Digital Identity
This past weekend I was part of a discussion about transition and digital identities. Since I've been taking a really deep introspective dive through my digital identity in Second Life, and through this community and on various forms of Social Media. I had thoughts.
Assuming you are expressing yourself genuinely (as opposed to deliberately playing the role of a character separate from you), then however that expression presents is *valid*. Even if you're presenting in with a different name and a different face through media. The words you choose come from you. it's a part of you, and that is a legitimate facet of your own identity. Don't let anyone tell you different. Also, if you're exploring your digital identity, it remains yours. These components of yourself that you're trying on, they're intimate to you. They belong to you. It's ok for the journey you take to evolve along the way. If you discover that a part of identity that seemed so right when you first began doesn't work for you, allow it to change. This is all a process and as everyone who is further along on their journey would tell you, it can take most of a lifetime to discover who you are. Especially when you're shedding the toxic parts of yourself you hung on to because you wished to fit in with the expectations of others.

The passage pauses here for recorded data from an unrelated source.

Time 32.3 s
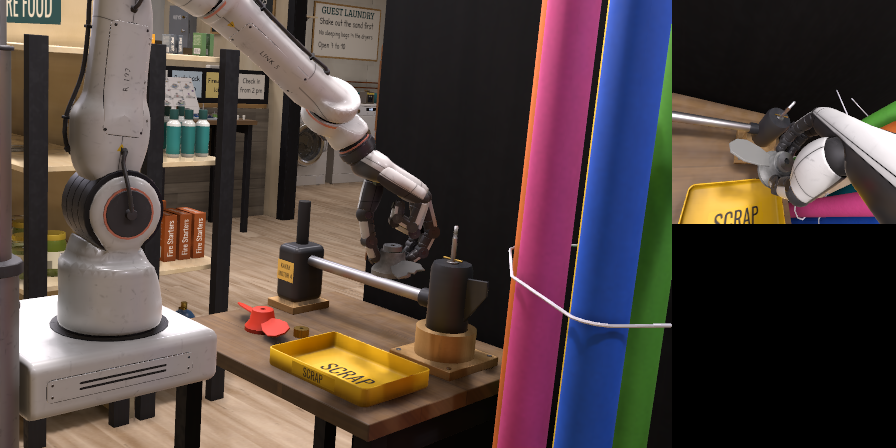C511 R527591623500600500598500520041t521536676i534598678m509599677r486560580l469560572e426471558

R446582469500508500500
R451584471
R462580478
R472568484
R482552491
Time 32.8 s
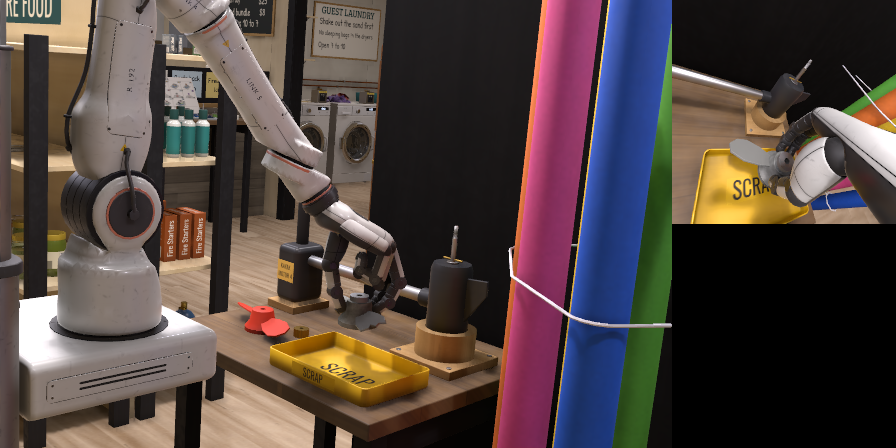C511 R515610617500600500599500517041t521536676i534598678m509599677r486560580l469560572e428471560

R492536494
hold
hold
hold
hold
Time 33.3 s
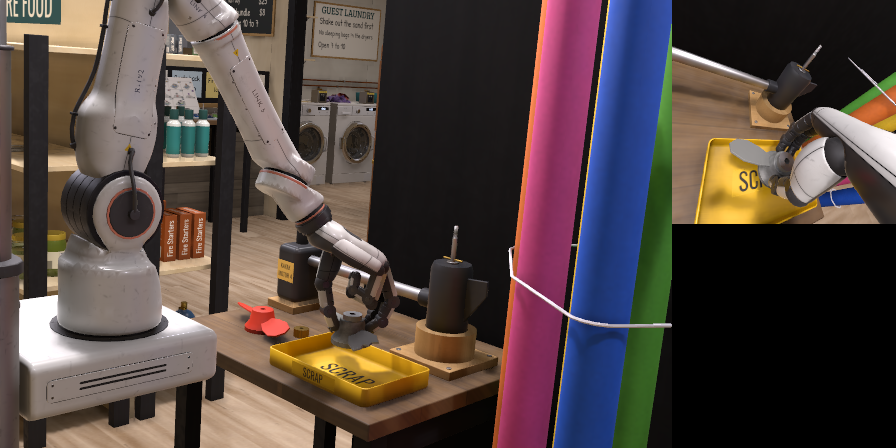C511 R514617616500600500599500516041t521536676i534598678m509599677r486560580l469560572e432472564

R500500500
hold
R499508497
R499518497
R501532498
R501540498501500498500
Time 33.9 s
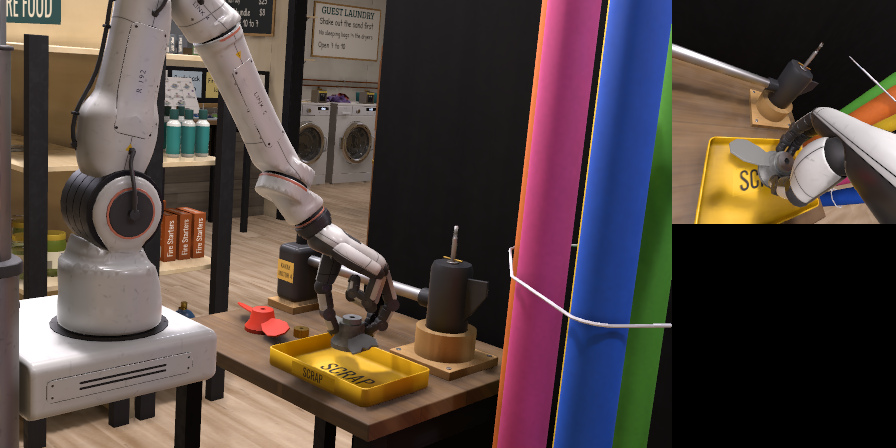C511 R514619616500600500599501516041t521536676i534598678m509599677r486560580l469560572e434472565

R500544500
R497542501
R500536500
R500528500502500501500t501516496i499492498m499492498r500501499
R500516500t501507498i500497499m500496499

Think of it this way, it's taken you this long to learn how to present yourself as the person you show to the outside world. You've learned how to speak, how to dress, what to say and how to *be* the person you are now. Sometimes that includes self-delusion, other times toxic gender traits but by the time you've come to the point where you are ready to explore the identity traits you've denied all of your life, those traits are rooted deep inside you. It will take a proportional amount of time to change them, and in that process you may believe that what you wanted at the start is what you need at the end.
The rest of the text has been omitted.